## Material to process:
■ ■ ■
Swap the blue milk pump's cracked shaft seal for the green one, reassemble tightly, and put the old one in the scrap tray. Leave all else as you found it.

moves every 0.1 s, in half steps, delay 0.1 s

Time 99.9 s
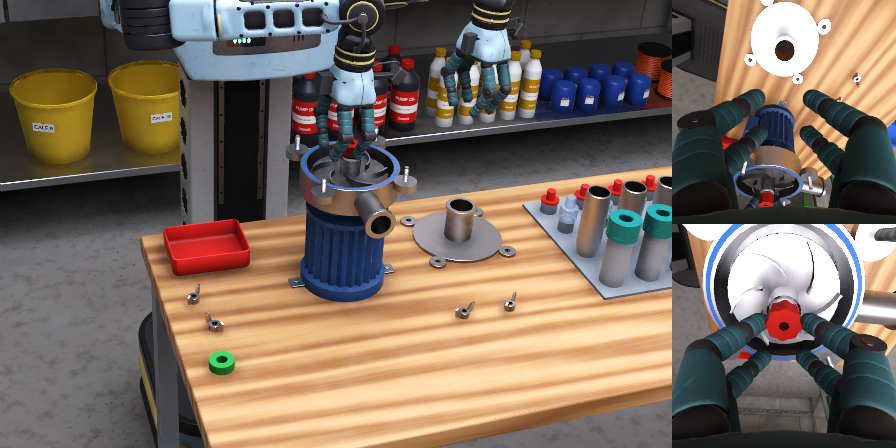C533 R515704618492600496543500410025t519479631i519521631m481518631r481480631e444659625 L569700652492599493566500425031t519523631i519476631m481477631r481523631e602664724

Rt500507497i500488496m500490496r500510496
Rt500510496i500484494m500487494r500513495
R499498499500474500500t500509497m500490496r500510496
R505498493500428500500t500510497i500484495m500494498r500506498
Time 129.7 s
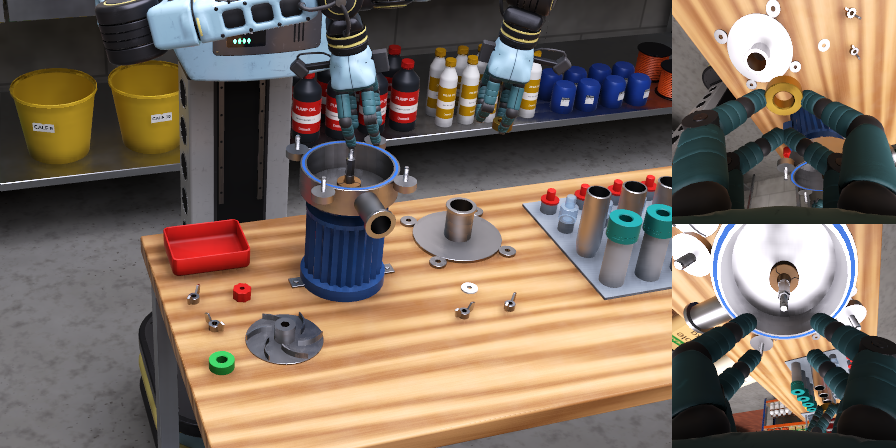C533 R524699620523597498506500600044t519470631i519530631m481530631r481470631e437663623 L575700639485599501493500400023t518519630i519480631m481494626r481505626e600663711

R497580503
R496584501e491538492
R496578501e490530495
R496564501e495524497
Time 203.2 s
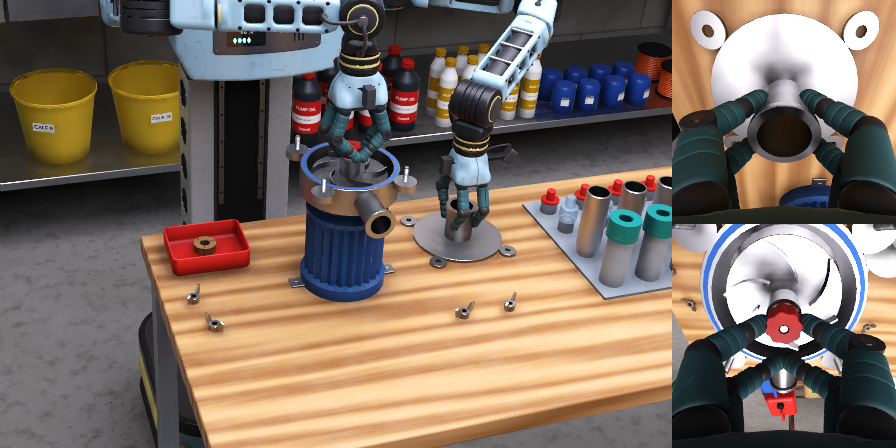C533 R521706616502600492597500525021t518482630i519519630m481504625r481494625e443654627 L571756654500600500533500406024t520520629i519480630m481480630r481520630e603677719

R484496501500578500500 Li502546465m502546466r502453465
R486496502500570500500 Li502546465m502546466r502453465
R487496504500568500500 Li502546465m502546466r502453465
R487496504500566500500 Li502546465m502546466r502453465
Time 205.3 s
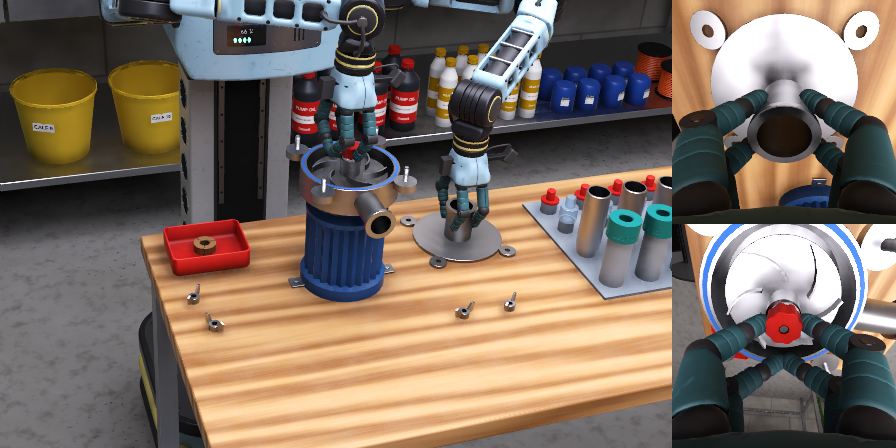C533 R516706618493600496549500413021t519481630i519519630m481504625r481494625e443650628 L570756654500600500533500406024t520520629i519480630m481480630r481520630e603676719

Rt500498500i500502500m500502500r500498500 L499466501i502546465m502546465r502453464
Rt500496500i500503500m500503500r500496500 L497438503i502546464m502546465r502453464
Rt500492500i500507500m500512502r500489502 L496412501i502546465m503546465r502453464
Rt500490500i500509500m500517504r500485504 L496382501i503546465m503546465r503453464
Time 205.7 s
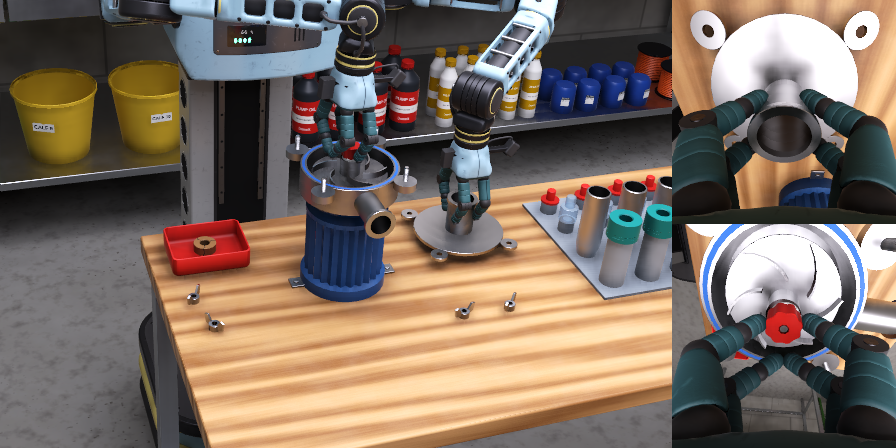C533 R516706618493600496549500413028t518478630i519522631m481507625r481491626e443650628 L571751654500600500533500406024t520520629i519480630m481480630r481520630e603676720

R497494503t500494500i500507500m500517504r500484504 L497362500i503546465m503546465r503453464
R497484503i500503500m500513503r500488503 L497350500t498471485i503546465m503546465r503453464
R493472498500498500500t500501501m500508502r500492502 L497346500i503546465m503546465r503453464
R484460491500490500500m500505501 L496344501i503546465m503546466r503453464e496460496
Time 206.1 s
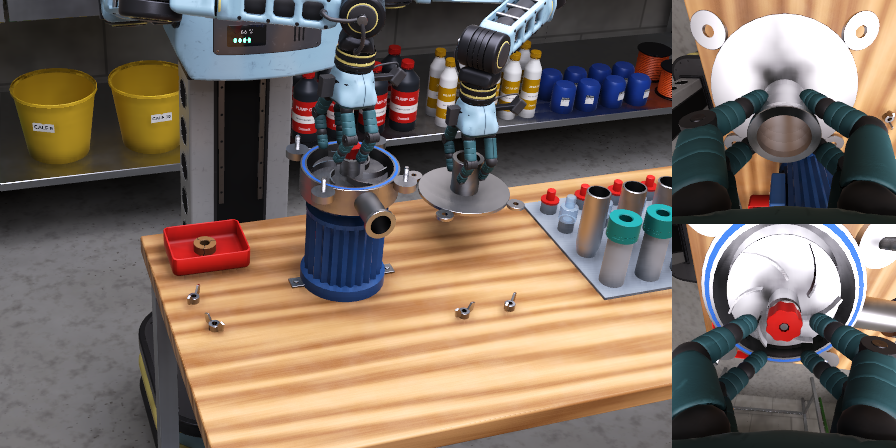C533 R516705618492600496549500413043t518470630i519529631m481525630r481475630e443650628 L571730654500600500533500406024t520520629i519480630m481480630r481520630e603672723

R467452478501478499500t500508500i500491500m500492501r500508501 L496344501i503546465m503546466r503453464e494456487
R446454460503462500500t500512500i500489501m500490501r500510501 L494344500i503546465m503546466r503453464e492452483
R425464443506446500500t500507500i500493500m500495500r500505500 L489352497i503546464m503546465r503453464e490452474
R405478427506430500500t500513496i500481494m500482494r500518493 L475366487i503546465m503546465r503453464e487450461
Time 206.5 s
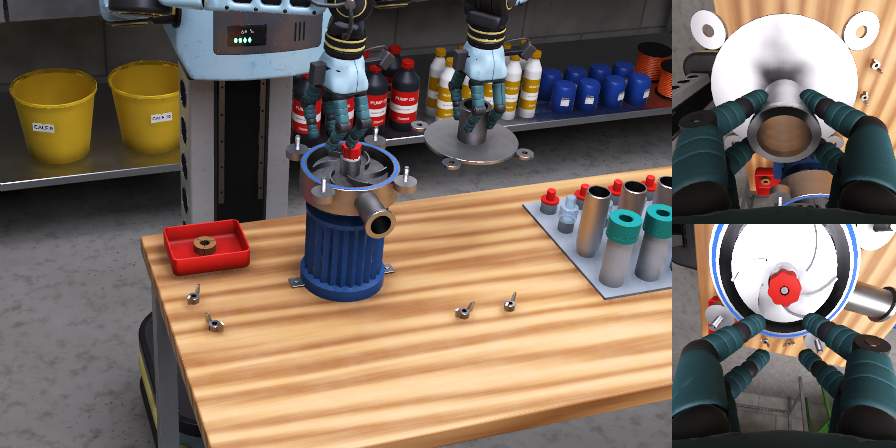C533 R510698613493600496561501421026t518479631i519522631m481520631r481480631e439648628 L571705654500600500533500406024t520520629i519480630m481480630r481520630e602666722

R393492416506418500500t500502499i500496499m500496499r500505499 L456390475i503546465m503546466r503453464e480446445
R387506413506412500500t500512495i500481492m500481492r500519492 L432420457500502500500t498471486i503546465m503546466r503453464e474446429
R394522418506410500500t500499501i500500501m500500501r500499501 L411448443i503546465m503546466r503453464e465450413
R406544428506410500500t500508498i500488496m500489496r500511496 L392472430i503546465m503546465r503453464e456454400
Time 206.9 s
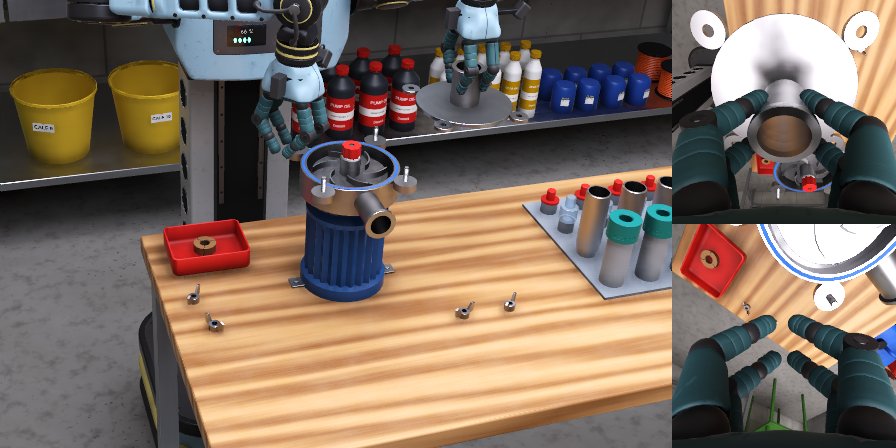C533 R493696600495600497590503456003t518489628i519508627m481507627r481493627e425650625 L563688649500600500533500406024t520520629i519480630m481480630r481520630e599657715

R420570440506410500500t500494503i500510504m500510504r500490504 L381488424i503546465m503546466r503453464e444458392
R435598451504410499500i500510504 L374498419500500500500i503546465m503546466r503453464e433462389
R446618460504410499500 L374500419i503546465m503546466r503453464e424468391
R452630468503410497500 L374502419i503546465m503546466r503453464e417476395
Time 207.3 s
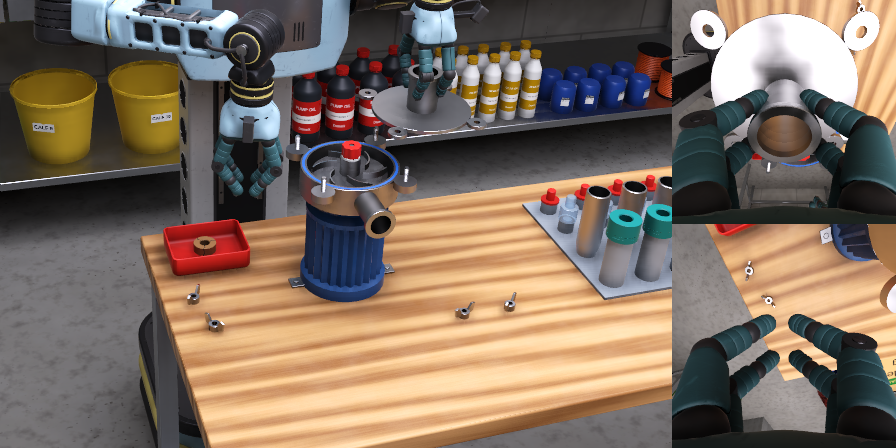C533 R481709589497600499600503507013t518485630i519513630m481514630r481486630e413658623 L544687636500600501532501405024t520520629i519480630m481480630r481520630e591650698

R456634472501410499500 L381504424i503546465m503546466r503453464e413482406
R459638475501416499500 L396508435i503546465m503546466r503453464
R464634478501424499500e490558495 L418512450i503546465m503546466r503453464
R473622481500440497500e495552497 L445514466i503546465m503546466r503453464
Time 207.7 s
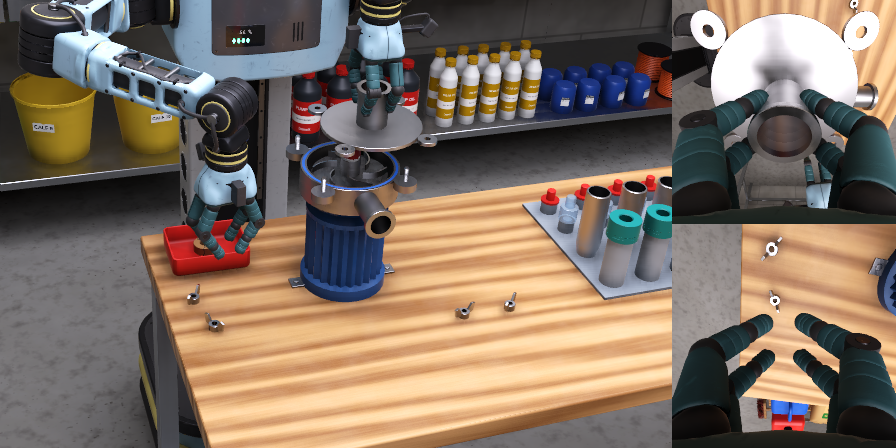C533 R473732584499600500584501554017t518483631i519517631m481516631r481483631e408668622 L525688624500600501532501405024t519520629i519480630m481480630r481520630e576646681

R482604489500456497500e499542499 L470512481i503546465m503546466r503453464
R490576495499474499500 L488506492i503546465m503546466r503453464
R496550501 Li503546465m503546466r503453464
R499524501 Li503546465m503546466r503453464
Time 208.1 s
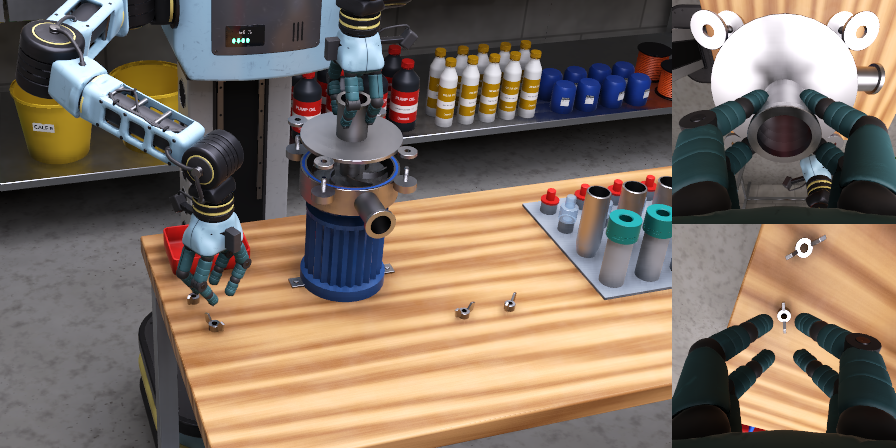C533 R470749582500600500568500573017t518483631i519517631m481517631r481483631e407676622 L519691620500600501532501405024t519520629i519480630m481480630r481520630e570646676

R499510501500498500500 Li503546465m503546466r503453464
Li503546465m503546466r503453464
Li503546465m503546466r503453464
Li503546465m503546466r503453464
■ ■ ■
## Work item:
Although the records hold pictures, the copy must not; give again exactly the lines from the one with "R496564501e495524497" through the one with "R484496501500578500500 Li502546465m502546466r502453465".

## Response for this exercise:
R496564501e495524497
Time 203.2 s
C533 R521706616502600492597500525021t518482630i519519630m481504625r481494625e443654627 L571756654500600500533500406024t520520629i519480630m481480630r481520630e603677719

R484496501500578500500 Li502546465m502546466r502453465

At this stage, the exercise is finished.